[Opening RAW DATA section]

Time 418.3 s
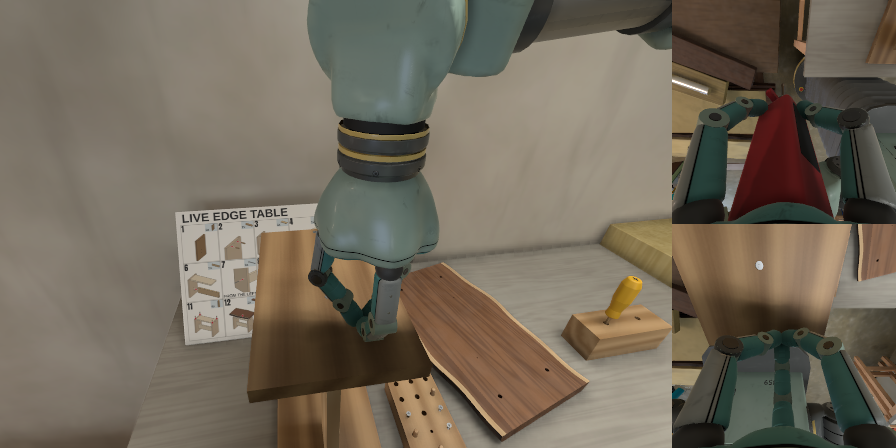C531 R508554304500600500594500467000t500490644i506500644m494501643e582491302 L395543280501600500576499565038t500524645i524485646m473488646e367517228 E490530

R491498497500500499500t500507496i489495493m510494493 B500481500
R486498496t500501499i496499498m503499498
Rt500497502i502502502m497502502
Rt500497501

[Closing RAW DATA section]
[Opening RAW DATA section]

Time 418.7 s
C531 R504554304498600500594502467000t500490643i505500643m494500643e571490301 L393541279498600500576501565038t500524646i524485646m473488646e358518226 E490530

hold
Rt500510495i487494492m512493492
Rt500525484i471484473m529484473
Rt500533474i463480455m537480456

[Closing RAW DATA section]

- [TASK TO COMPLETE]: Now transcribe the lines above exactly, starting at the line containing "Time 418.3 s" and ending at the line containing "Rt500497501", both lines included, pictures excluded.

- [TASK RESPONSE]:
Time 418.3 s
C531 R508554304500600500594500467000t500490644i506500644m494501643e582491302 L395543280501600500576499565038t500524645i524485646m473488646e367517228 E490530

R491498497500500499500t500507496i489495493m510494493 B500481500
R486498496t500501499i496499498m503499498
Rt500497502i502502502m497502502
Rt500497501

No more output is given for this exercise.